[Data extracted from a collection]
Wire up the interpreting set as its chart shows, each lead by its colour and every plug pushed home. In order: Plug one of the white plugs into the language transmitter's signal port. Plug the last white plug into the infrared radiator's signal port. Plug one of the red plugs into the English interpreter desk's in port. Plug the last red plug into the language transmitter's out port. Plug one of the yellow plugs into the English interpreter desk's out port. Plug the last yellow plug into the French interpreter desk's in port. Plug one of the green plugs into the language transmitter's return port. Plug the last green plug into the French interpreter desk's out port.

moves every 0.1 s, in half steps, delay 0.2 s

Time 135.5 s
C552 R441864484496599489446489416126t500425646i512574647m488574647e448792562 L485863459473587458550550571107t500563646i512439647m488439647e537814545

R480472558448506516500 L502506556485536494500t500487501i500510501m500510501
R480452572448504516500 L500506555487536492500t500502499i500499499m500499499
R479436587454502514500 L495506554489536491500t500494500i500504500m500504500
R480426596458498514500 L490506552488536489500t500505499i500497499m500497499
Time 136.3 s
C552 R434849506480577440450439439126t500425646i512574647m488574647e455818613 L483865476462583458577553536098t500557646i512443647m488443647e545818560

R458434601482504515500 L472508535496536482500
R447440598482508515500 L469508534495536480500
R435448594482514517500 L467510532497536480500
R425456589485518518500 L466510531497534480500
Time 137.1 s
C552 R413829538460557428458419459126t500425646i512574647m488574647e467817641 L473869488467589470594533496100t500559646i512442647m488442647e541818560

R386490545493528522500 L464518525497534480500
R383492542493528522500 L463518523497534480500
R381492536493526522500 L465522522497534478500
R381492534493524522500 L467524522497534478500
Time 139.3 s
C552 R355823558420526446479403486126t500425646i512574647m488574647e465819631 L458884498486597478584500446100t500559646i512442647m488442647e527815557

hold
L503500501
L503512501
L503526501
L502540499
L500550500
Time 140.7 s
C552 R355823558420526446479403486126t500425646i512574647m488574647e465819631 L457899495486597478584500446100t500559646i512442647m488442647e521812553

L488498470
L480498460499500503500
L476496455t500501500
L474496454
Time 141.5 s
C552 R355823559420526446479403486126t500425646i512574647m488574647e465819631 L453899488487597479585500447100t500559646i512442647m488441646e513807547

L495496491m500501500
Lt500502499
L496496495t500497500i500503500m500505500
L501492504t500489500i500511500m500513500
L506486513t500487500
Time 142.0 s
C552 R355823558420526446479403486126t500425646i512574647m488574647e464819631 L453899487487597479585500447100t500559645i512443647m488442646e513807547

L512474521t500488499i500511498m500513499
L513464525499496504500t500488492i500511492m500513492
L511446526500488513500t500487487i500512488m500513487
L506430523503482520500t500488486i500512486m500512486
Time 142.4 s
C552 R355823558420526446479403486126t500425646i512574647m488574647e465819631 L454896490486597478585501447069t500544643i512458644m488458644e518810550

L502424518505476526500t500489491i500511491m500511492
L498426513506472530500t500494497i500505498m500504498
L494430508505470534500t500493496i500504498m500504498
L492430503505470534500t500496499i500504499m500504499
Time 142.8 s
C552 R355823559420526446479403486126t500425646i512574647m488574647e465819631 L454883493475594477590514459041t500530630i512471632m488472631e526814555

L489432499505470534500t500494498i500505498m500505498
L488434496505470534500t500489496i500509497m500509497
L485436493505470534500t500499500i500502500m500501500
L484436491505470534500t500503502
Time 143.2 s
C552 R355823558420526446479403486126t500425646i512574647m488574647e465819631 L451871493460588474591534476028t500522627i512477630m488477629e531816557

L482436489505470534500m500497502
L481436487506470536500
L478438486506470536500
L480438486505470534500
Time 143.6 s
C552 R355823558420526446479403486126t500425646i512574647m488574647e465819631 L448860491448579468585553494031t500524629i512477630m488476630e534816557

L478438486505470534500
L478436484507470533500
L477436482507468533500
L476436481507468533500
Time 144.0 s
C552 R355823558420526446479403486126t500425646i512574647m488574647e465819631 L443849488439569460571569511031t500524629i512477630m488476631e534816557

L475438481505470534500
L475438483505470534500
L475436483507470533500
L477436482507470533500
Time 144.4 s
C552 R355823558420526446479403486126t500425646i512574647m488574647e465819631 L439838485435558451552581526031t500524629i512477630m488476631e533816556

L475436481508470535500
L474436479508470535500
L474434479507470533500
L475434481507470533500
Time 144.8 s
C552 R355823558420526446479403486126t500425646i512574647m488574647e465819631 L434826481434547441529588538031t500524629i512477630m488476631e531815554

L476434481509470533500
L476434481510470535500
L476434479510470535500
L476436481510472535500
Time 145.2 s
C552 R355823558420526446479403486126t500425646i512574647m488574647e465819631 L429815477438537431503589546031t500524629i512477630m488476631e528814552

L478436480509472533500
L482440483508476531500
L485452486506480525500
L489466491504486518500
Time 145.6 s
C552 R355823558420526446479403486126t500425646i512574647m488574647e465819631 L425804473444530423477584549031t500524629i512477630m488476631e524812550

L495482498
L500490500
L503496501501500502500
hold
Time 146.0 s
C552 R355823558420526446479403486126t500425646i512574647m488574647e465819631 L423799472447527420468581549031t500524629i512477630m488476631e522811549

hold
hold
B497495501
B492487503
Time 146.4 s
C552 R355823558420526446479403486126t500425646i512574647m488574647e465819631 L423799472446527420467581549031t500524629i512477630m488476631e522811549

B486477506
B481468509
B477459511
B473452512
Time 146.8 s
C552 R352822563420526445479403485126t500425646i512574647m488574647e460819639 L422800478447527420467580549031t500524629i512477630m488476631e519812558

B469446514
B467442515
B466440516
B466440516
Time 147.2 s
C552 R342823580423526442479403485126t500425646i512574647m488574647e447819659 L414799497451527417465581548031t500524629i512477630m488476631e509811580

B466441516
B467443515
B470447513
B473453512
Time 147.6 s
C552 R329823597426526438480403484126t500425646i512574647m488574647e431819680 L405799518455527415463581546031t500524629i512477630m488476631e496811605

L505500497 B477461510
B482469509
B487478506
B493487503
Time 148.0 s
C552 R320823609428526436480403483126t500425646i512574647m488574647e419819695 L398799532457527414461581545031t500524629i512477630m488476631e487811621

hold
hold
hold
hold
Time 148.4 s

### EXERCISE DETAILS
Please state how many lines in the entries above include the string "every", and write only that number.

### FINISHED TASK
2